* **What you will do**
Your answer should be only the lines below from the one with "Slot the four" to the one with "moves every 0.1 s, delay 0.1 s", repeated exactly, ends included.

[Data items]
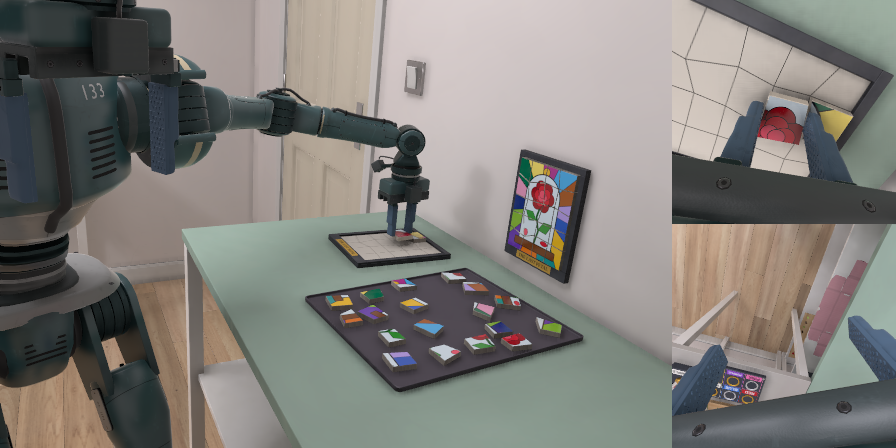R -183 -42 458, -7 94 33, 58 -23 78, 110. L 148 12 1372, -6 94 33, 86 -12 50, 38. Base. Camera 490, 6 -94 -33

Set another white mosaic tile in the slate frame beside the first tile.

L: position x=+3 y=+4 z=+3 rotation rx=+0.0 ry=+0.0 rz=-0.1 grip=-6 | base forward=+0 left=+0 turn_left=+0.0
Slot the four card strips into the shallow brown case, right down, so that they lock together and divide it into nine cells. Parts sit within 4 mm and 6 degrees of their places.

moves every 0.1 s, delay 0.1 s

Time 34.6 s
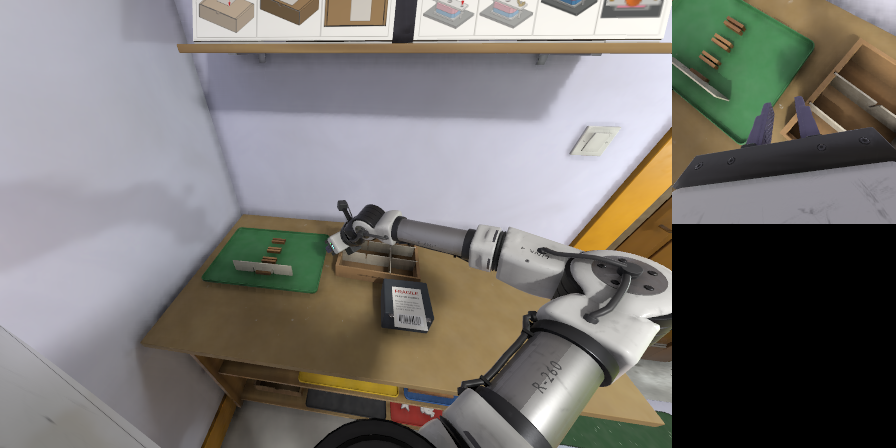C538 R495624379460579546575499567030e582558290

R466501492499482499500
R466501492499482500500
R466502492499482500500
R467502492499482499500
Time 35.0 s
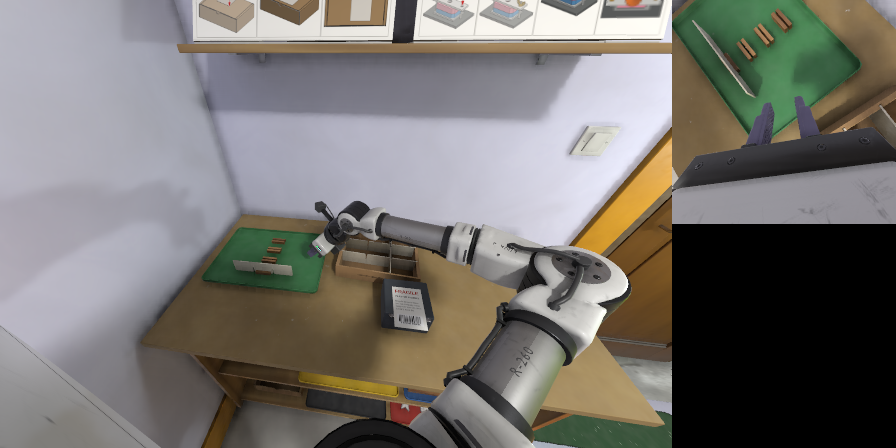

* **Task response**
Slot the four card strips into the shallow brown case, right down, so that they lock together and divide it into nine cells. Parts sit within 4 mm and 6 degrees of their places.

moves every 0.1 s, delay 0.1 s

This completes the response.